- Думаю - меньше, - кивнул я. - Герцог уже распустил большую часть наемников, оставив только вассалов. Скоро осень - пора сбора урожая. Бароны и рыцари Фалькенштайна проели свою свинину. Теперь они имеют полное право вернуться в свои замки. Единственное, чего я опасаюсь, что герцог получит деньги от тех, кому он пообещал принести присягу, - от Восточной империи или - от Великого Понтифика. Или деньги дадут вольные города.
- Вольные города? Наши братья? - с изумлением вытаращился на меня герр Кауфман. - Между нашими городами идет честная борьба!
- Ни Брюмен, ни Рюень не пойдут на такую подлость! - вскочил какой-то незнакомый мне старшина.
- Господа, оставьте ваши глупости о честной борьбе, когда дело касается прибыли, - засмеялся Фандорн. - Любой из конкурентов спит и видит, как герцог стирает нас с лица земли. И потом, герцог ведь не обязан докладывать - на что он истратит деньги. А вольные города вовсе не обязаны догадываться об этом… Ну можно сделать вид, что не догадываются.
- Да, но Брюменское соглашение, по которому вольные города должны помогать друг другу… - начал Кауфман.
- Если мы сдадим город, соглашение будет стоить не дороже старого клочка пергамента, - перебил Фандорн.
- Простите, господа, - вмешался я. - Давайте оставим дискуссии на потом. Сейчас мы должны решить главное.
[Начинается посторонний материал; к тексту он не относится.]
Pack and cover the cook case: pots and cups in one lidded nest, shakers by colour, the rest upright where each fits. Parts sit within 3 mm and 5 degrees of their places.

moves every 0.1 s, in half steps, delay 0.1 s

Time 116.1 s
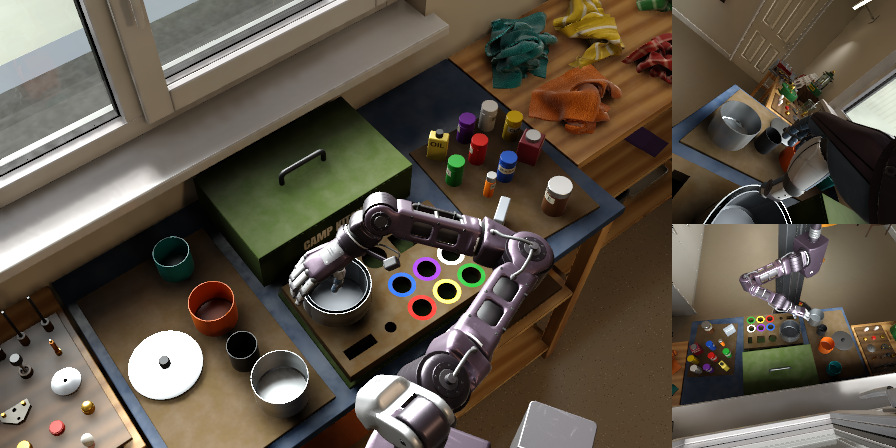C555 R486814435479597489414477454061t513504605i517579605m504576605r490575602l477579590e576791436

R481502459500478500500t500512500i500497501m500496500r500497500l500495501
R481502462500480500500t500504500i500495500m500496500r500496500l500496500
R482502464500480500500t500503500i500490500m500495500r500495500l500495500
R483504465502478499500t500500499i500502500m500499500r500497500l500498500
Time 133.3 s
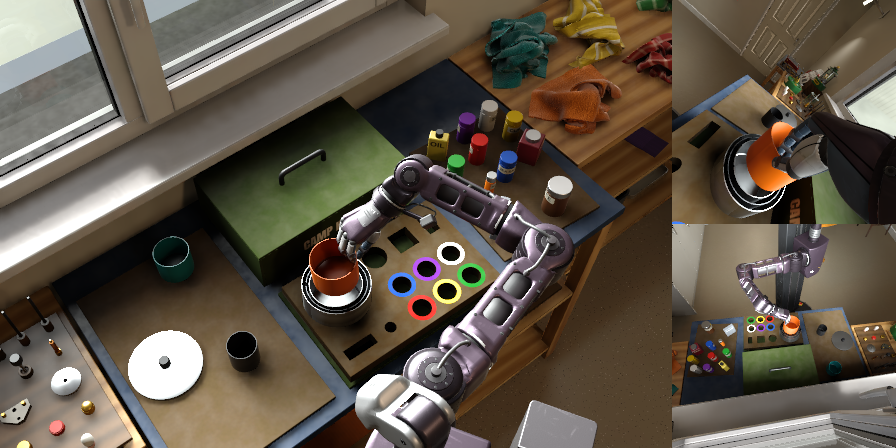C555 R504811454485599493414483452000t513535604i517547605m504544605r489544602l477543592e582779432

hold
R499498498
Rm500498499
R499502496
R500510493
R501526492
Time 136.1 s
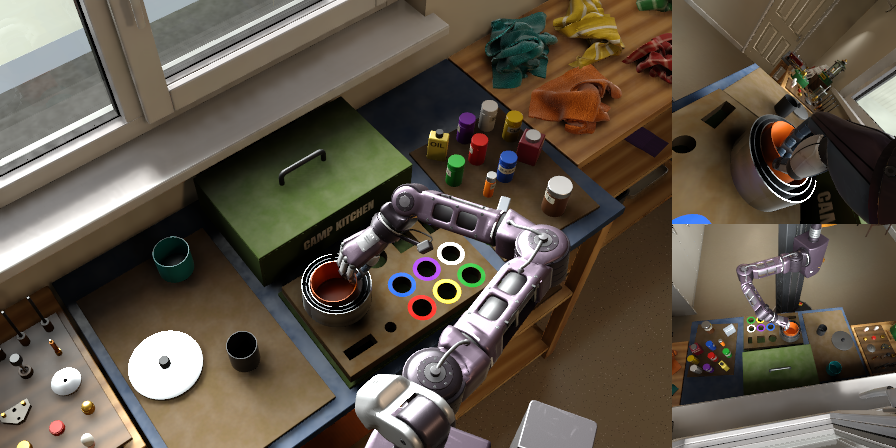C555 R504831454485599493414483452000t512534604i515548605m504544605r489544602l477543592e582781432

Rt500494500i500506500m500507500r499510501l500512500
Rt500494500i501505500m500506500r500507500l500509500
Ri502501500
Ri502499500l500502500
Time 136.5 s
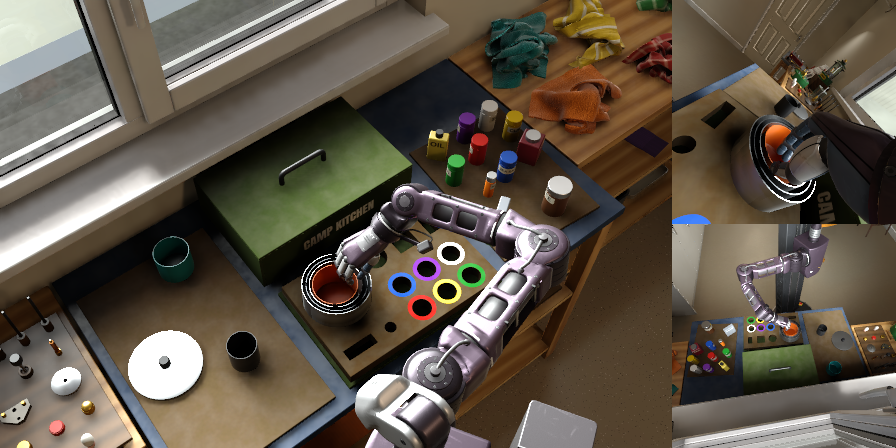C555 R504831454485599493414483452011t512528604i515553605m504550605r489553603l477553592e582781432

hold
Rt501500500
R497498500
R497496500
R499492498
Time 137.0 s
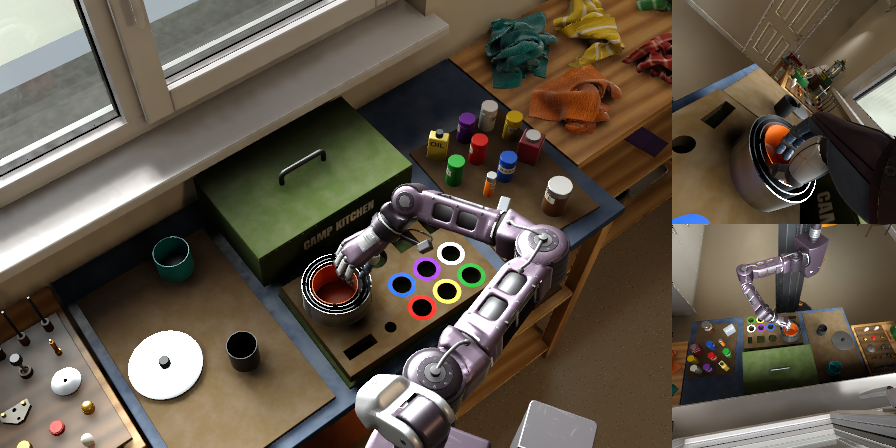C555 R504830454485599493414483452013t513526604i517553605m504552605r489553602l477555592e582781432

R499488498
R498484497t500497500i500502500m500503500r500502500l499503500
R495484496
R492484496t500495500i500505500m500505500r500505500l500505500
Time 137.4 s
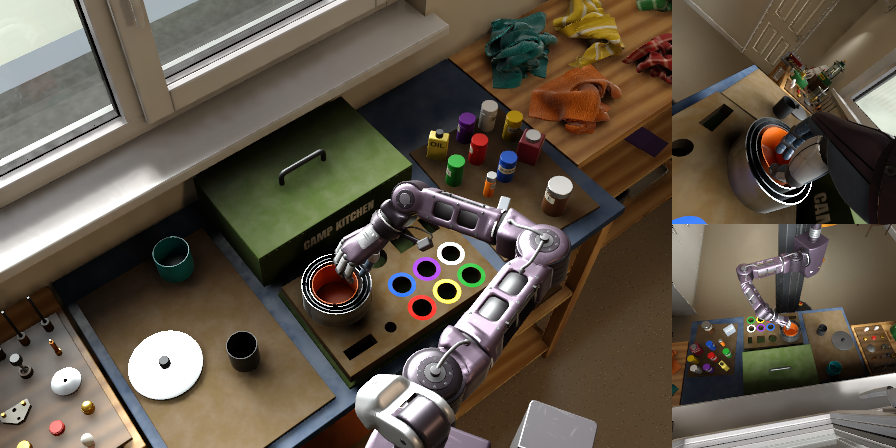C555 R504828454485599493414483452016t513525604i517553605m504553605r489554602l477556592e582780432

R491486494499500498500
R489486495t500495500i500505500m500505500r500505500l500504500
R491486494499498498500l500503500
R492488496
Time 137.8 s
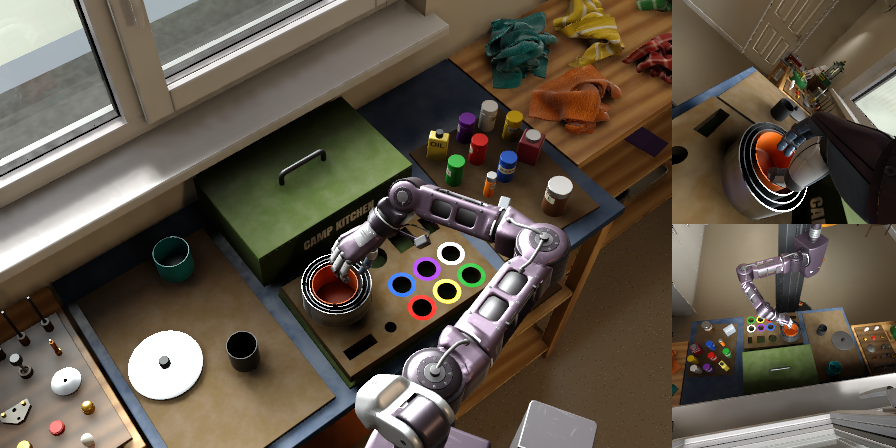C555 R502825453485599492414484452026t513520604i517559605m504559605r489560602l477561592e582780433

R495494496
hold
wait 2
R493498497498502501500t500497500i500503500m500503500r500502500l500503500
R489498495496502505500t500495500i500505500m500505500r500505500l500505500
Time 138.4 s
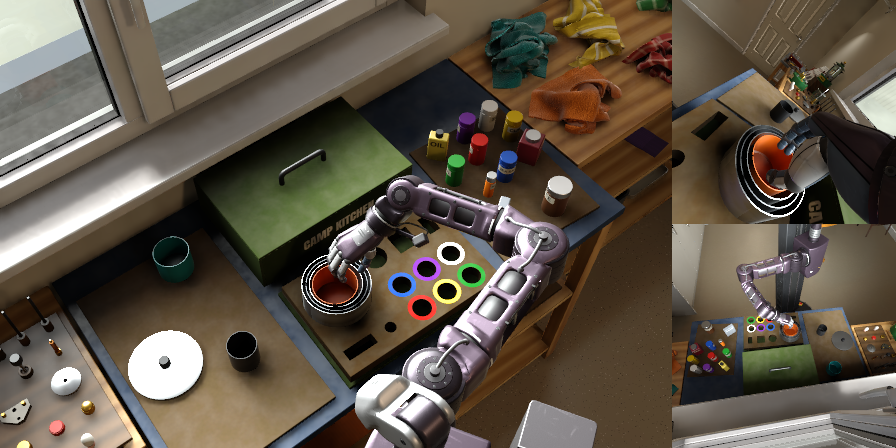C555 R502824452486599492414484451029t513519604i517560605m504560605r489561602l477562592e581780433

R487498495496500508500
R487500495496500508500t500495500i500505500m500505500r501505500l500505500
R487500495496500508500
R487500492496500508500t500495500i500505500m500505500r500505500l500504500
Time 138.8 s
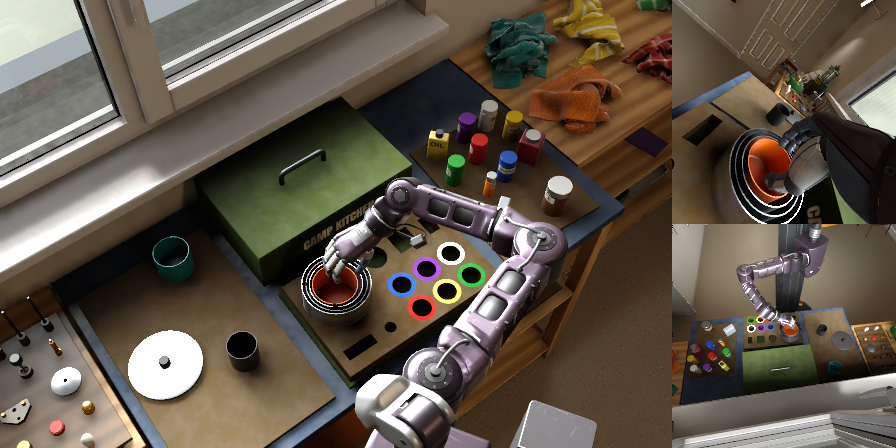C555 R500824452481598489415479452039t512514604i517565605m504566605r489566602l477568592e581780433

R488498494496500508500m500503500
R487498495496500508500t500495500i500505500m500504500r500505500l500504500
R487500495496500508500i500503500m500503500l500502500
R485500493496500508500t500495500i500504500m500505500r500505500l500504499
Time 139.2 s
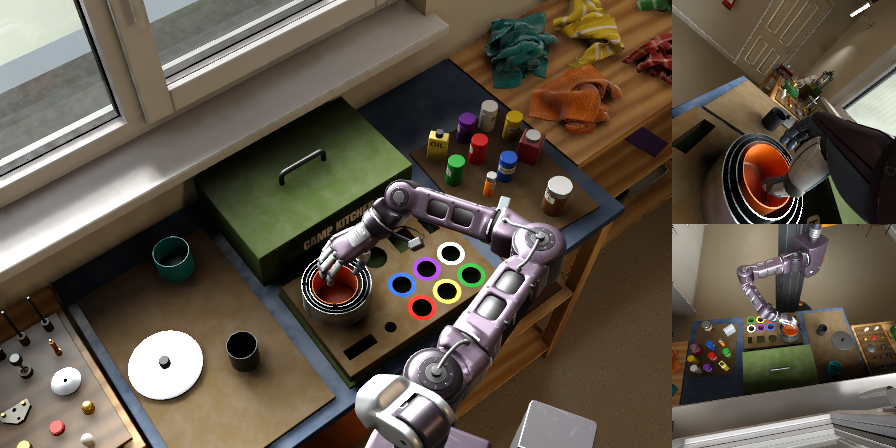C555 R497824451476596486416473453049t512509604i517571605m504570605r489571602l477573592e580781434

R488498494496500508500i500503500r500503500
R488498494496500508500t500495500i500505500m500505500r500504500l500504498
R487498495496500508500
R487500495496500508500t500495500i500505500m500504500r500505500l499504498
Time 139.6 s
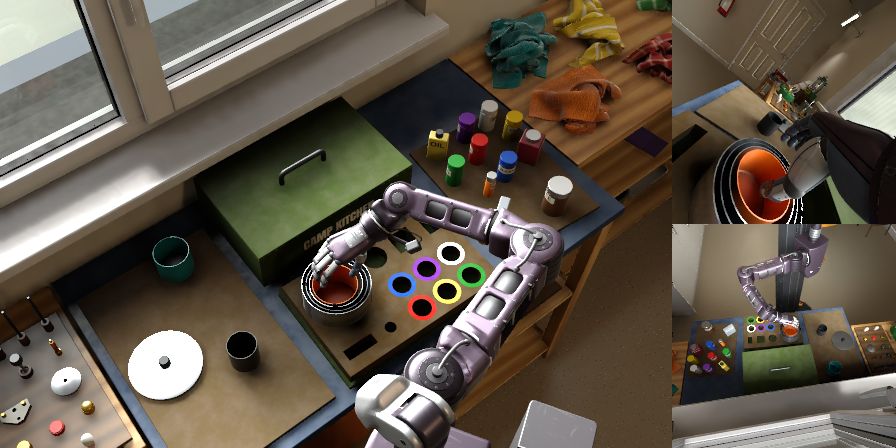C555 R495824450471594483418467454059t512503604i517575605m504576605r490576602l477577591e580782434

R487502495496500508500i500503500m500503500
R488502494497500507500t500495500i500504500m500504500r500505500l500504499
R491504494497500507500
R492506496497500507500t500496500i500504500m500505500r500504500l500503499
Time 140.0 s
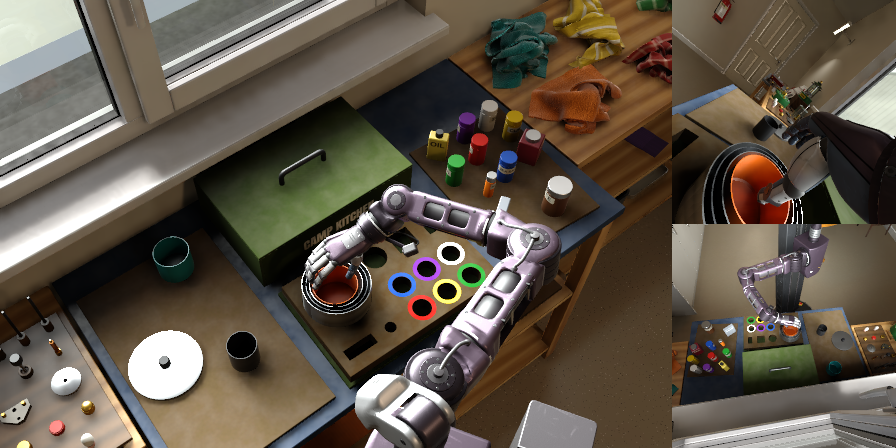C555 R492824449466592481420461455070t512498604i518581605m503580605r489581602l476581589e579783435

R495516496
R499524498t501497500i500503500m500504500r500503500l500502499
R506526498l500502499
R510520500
Уж коль скоро Городской Совет здесь, в полном составе, я хочу знать следующее: либо вы разрываете со мной договор, я ухожу из Ульбурга, а вы - делайте, что хотите. Сдавайтесь, продолжайте оборону, грызитесь. Либо вы оставляете закон в силе, и я продолжаю руководить обороной города. Но, - добавил я строго, - к прежней плате вы добавите еще пятьсот талеров! Причем - немедленно. Предлагаю голосовать. Кто за то, чтобы город Ульбург расторг договор с наемником Артаксом, - поднимите руки.
В зале на краткий миг воцарилась тишина. Наверное, немалое число старшин хотели бы, чтобы я убрался подобру-поздорову, а город сдать на милость герцогу, но в этот момент не поднялась ни одна рука.
- Итак, я остался в качестве коменданта, - констатировал я и предложил: - Прошу вас, пятьсот талеров.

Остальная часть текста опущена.